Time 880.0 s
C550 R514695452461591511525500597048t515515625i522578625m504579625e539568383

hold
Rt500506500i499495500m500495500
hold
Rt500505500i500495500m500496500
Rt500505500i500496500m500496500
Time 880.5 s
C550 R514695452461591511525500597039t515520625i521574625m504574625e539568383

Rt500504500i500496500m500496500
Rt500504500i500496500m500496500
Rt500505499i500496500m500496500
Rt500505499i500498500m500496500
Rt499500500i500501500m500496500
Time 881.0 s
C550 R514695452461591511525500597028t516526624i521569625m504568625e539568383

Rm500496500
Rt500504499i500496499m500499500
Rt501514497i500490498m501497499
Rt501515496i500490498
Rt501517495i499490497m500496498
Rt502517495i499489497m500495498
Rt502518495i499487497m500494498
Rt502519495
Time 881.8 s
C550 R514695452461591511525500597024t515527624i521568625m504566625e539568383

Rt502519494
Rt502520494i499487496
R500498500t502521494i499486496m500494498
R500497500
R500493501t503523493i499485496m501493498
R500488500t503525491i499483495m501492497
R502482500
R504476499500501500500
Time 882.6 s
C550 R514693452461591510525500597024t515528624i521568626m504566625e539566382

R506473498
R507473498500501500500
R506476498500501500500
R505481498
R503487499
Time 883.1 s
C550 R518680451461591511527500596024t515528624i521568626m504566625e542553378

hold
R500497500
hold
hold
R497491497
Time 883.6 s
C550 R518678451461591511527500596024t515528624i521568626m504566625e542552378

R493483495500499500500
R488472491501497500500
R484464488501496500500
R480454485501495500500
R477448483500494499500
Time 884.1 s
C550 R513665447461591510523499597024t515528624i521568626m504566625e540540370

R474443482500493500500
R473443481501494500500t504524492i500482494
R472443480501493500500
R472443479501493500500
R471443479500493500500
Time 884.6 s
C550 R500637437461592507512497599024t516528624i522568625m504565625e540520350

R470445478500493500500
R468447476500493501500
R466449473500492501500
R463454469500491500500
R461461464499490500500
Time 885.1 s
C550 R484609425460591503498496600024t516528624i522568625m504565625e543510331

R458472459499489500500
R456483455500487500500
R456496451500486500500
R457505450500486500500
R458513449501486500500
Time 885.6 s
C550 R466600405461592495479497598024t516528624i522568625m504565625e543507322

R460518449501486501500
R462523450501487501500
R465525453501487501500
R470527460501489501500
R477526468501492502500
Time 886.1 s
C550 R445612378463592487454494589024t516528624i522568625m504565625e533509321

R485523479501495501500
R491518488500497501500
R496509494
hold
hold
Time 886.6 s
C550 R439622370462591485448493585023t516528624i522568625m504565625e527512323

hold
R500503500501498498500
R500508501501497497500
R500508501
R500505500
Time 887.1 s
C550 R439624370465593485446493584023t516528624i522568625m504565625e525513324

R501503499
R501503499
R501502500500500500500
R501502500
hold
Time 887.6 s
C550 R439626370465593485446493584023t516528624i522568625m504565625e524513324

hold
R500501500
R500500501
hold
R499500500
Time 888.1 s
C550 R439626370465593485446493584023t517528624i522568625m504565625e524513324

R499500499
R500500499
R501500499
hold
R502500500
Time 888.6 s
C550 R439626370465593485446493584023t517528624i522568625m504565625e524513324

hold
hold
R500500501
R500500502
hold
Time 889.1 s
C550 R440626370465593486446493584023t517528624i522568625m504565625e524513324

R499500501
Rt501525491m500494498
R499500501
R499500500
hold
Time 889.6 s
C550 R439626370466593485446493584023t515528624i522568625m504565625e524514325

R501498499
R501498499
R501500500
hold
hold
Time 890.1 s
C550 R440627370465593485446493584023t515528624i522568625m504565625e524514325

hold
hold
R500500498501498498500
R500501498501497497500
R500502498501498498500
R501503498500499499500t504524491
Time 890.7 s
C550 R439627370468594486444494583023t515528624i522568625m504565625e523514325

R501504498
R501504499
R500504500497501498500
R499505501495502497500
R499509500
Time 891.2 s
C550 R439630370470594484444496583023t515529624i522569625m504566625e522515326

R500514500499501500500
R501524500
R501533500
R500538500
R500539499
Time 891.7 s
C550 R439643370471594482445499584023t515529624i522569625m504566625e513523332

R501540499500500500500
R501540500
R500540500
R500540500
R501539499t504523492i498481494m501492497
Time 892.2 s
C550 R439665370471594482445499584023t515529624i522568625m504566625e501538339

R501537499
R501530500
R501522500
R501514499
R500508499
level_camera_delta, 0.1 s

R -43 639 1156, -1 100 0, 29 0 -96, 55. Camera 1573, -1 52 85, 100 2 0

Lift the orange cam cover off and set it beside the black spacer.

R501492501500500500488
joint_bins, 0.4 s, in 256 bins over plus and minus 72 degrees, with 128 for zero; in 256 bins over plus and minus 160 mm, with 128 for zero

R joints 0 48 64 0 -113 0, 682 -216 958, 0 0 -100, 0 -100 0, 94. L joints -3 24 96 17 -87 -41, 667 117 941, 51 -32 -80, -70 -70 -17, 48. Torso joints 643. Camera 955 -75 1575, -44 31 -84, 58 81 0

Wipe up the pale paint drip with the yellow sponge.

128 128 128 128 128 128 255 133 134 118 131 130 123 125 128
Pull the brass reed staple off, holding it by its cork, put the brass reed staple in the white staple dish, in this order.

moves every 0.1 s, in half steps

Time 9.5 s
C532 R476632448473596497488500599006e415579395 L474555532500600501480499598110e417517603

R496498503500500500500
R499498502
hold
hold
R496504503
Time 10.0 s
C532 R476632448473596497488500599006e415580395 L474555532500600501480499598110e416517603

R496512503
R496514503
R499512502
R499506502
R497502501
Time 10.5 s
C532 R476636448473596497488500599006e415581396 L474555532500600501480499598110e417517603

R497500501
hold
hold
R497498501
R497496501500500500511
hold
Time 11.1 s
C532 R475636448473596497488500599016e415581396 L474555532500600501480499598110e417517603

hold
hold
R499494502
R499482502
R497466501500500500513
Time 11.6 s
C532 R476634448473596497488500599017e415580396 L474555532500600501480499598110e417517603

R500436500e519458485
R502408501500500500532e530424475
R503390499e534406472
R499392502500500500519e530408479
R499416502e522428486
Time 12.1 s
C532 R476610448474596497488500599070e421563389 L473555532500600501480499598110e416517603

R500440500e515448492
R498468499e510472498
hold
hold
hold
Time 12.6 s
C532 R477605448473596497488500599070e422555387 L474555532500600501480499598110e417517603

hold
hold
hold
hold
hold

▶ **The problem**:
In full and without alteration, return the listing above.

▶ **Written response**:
Time 880.0 s
C550 R514695452461591511525500597048t515515625i522578625m504579625e539568383

hold
Rt500506500i499495500m500495500
hold
Rt500505500i500495500m500496500
Rt500505500i500496500m500496500
Time 880.5 s
C550 R514695452461591511525500597039t515520625i521574625m504574625e539568383

Rt500504500i500496500m500496500
Rt500504500i500496500m500496500
Rt500505499i500496500m500496500
Rt500505499i500498500m500496500
Rt499500500i500501500m500496500
Time 881.0 s
C550 R514695452461591511525500597028t516526624i521569625m504568625e539568383

Rm500496500
Rt500504499i500496499m500499500
Rt501514497i500490498m501497499
Rt501515496i500490498
Rt501517495i499490497m500496498
Rt502517495i499489497m500495498
Rt502518495i499487497m500494498
Rt502519495
Time 881.8 s
C550 R514695452461591511525500597024t515527624i521568625m504566625e539568383

Rt502519494
Rt502520494i499487496
R500498500t502521494i499486496m500494498
R500497500
R500493501t503523493i499485496m501493498
R500488500t503525491i499483495m501492497
R502482500
R504476499500501500500
Time 882.6 s
C550 R514693452461591510525500597024t515528624i521568626m504566625e539566382

R506473498
R507473498500501500500
R506476498500501500500
R505481498
R503487499
Time 883.1 s
C550 R518680451461591511527500596024t515528624i521568626m504566625e542553378

hold
R500497500
hold
hold
R497491497
Time 883.6 s
C550 R518678451461591511527500596024t515528624i521568626m504566625e542552378

R493483495500499500500
R488472491501497500500
R484464488501496500500
R480454485501495500500
R477448483500494499500
Time 884.1 s
C550 R513665447461591510523499597024t515528624i521568626m504566625e540540370

R474443482500493500500
R473443481501494500500t504524492i500482494
R472443480501493500500
R472443479501493500500
R471443479500493500500
Time 884.6 s
C550 R500637437461592507512497599024t516528624i522568625m504565625e540520350

R470445478500493500500
R468447476500493501500
R466449473500492501500
R463454469500491500500
R461461464499490500500
Time 885.1 s
C550 R484609425460591503498496600024t516528624i522568625m504565625e543510331

R458472459499489500500
R456483455500487500500
R456496451500486500500
R457505450500486500500
R458513449501486500500
Time 885.6 s
C550 R466600405461592495479497598024t516528624i522568625m504565625e543507322

R460518449501486501500
R462523450501487501500
R465525453501487501500
R470527460501489501500
R477526468501492502500
Time 886.1 s
C550 R445612378463592487454494589024t516528624i522568625m504565625e533509321

R485523479501495501500
R491518488500497501500
R496509494
hold
hold
Time 886.6 s
C550 R439622370462591485448493585023t516528624i522568625m504565625e527512323

hold
R500503500501498498500
R500508501501497497500
R500508501
R500505500
Time 887.1 s
C550 R439624370465593485446493584023t516528624i522568625m504565625e525513324

R501503499
R501503499
R501502500500500500500
R501502500
hold
Time 887.6 s
C550 R439626370465593485446493584023t516528624i522568625m504565625e524513324

hold
R500501500
R500500501
hold
R499500500
Time 888.1 s
C550 R439626370465593485446493584023t517528624i522568625m504565625e524513324

R499500499
R500500499
R501500499
hold
R502500500
Time 888.6 s
C550 R439626370465593485446493584023t517528624i522568625m504565625e524513324

hold
hold
R500500501
R500500502
hold
Time 889.1 s
C550 R440626370465593486446493584023t517528624i522568625m504565625e524513324

R499500501
Rt501525491m500494498
R499500501
R499500500
hold
Time 889.6 s
C550 R439626370466593485446493584023t515528624i522568625m504565625e524514325

R501498499
R501498499
R501500500
hold
hold
Time 890.1 s
C550 R440627370465593485446493584023t515528624i522568625m504565625e524514325

hold
hold
R500500498501498498500
R500501498501497497500
R500502498501498498500
R501503498500499499500t504524491
Time 890.7 s
C550 R439627370468594486444494583023t515528624i522568625m504565625e523514325

R501504498
R501504499
R500504500497501498500
R499505501495502497500
R499509500
Time 891.2 s
C550 R439630370470594484444496583023t515529624i522569625m504566625e522515326

R500514500499501500500
R501524500
R501533500
R500538500
R500539499
Time 891.7 s
C550 R439643370471594482445499584023t515529624i522569625m504566625e513523332

R501540499500500500500
R501540500
R500540500
R500540500
R501539499t504523492i498481494m501492497
Time 892.2 s
C550 R439665370471594482445499584023t515529624i522568625m504566625e501538339

R501537499
R501530500
R501522500
R501514499
R500508499
level_camera_delta, 0.1 s

R -43 639 1156, -1 100 0, 29 0 -96, 55. Camera 1573, -1 52 85, 100 2 0

Lift the orange cam cover off and set it beside the black spacer.

R501492501500500500488
joint_bins, 0.4 s, in 256 bins over plus and minus 72 degrees, with 128 for zero; in 256 bins over plus and minus 160 mm, with 128 for zero

R joints 0 48 64 0 -113 0, 682 -216 958, 0 0 -100, 0 -100 0, 94. L joints -3 24 96 17 -87 -41, 667 117 941, 51 -32 -80, -70 -70 -17, 48. Torso joints 643. Camera 955 -75 1575, -44 31 -84, 58 81 0

Wipe up the pale paint drip with the yellow sponge.

128 128 128 128 128 128 255 133 134 118 131 130 123 125 128
Pull the brass reed staple off, holding it by its cork, put the brass reed staple in the white staple dish, in this order.

moves every 0.1 s, in half steps

Time 9.5 s
C532 R476632448473596497488500599006e415579395 L474555532500600501480499598110e417517603

R496498503500500500500
R499498502
hold
hold
R496504503
Time 10.0 s
C532 R476632448473596497488500599006e415580395 L474555532500600501480499598110e416517603

R496512503
R496514503
R499512502
R499506502
R497502501
Time 10.5 s
C532 R476636448473596497488500599006e415581396 L474555532500600501480499598110e417517603

R497500501
hold
hold
R497498501
R497496501500500500511
hold
Time 11.1 s
C532 R475636448473596497488500599016e415581396 L474555532500600501480499598110e417517603

hold
hold
R499494502
R499482502
R497466501500500500513
Time 11.6 s
C532 R476634448473596497488500599017e415580396 L474555532500600501480499598110e417517603

R500436500e519458485
R502408501500500500532e530424475
R503390499e534406472
R499392502500500500519e530408479
R499416502e522428486
Time 12.1 s
C532 R476610448474596497488500599070e421563389 L473555532500600501480499598110e416517603

R500440500e515448492
R498468499e510472498
hold
hold
hold
Time 12.6 s
C532 R477605448473596497488500599070e422555387 L474555532500600501480499598110e417517603

hold
hold
hold
hold
hold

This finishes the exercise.